En otras palabras (y es un problema que se han puesto recientemente los investigadores): sin respetar las normas clásicas, ¿tuvo España una tragedia propia, de contenido nacional (la que, por ejemplo, se puede encontrar en unas obras de Calderón o de Rojas Zorrilla)?

Al primer problema se ha dado a menudo una respuesta que creo no se puede aceptar, es decir la afirmación de una   —150→   especie de connatural falta de habilidad de los españoles para la tragedia.56

Es innegable, por otro lado, la presencia de lo trágico en obras dramáticas del siglo XVII resueltamente lejanas de la tradición trágica clasicista que se intentó fundar en España, en el siglo XVI, sin efectivos ni duraderos resultados. Que esto haya ocurrido, pienso pueda encontrar explicación dentro de la misma realidad histórica de España, es decir fijándose en las condiciones que contribuyeron al fracaso de los intentos quinientistas y luego a consolidar en España un tipo de cultura al margen de la inexorable indagación de la conciencia personal, de la afirmación exasperada de la razón y de la libre tensión ideológica, fundamentales ingredientes constitutivos, en su origen y desarrollo, de la tradición trágica.

Soy de la opinión de que la cultura española del siglo XVII sólo permitió a los autores de teatro enfrentarse con ciertos temas de la realidad social del país, determinando de este modo un cierre a una más amplia problemática ideológica y ética.
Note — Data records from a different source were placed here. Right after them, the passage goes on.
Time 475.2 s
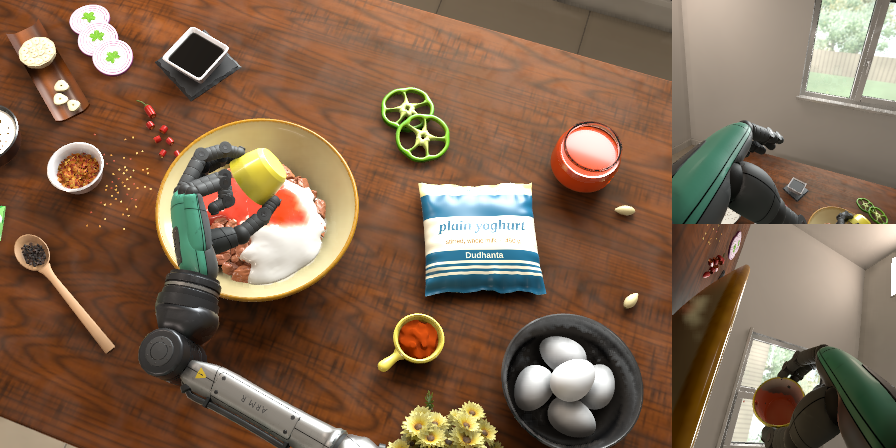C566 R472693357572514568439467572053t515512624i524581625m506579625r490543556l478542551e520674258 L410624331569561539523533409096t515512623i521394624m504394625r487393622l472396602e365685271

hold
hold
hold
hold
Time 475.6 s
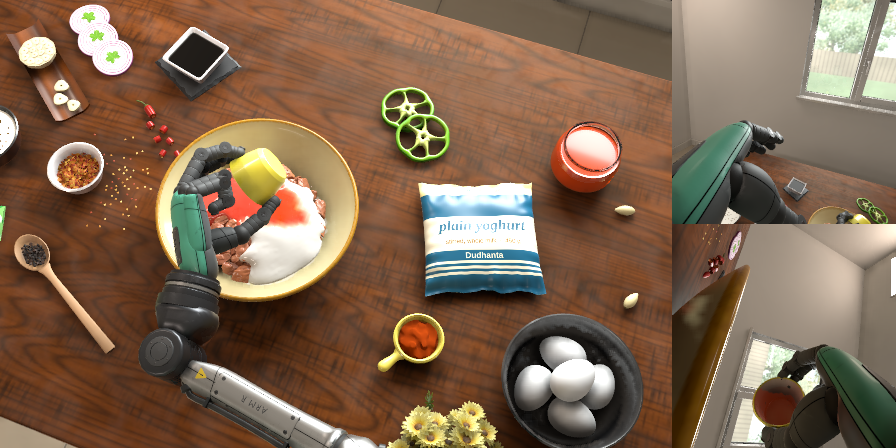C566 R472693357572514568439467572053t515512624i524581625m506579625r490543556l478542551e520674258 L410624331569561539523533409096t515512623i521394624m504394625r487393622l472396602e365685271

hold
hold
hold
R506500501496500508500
Con todo eso cuando estos temas, por ejemplo los de honor, no fueron tomados como fácil juego de recreo y amonestación, sino llevados hasta las últimas consecuencias, se dio la representación de una humanísima casuística existencial, a menudo observada según la perspectiva de una superior verdad ética; se dio -en otras palabras- la posibilidad de dar vida en la escena a lo trágico, sin salir de las formas de la comedia española.

Pero las que acabo de indicar son consideraciones   —151→   personales que me han salido al margen del estudio hecho sobre los tratadistas del dieciocho; pueden -a lo más- ser una hipótesis de futuro trabajo, pues el problema requiere una investigación específica de particular empeño y seriedad.
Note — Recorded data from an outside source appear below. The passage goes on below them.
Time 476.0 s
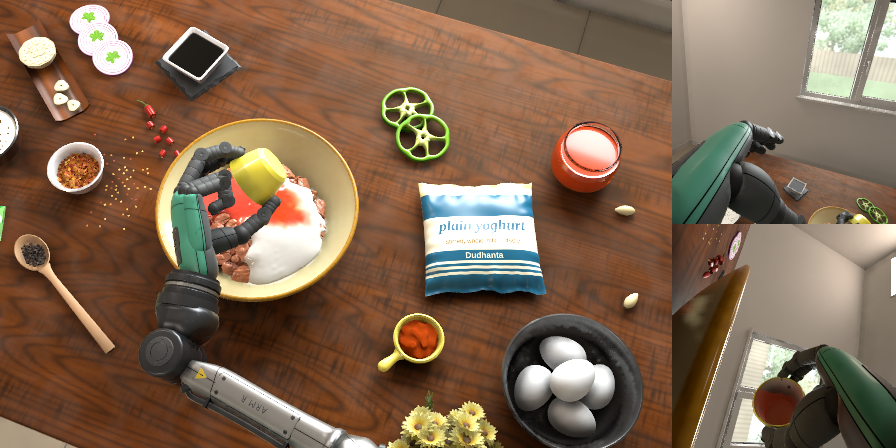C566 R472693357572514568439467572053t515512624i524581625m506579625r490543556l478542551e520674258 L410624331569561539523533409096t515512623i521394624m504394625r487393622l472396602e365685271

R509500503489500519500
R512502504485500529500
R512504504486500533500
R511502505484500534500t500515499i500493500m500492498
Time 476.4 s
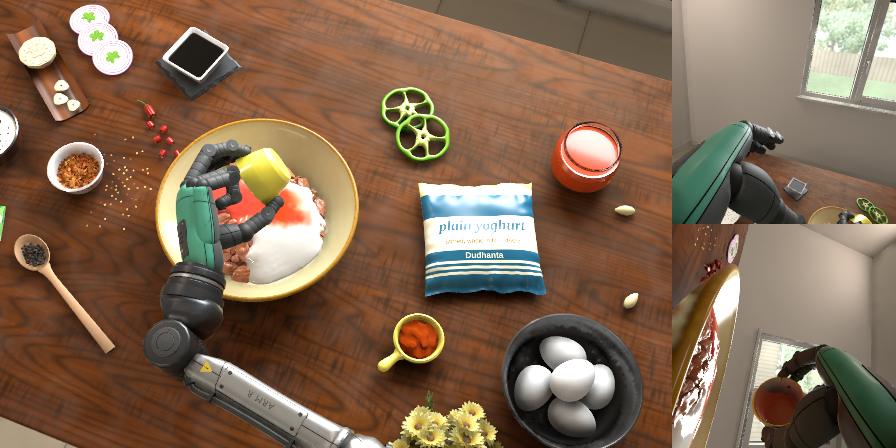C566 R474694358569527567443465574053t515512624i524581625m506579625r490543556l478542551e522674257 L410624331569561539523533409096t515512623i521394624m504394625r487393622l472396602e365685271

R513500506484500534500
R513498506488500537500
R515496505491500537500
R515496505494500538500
Mi intento, hoy, ha sido sólo el de aclarar el pensamiento -si queremos parcial y no exento de contradicciones- de aquellos tratadistas del Setecientos a menudo olvidados y quizás a veces injustamente despreciados.

Tengamos presente que la reflexión sobre la tragedia española, en los tiempos modernos, empezó por mérito de ellos y que también sus ideas pueden ayudarnos en la difícil tarea de comprender lo que fue el teatro español.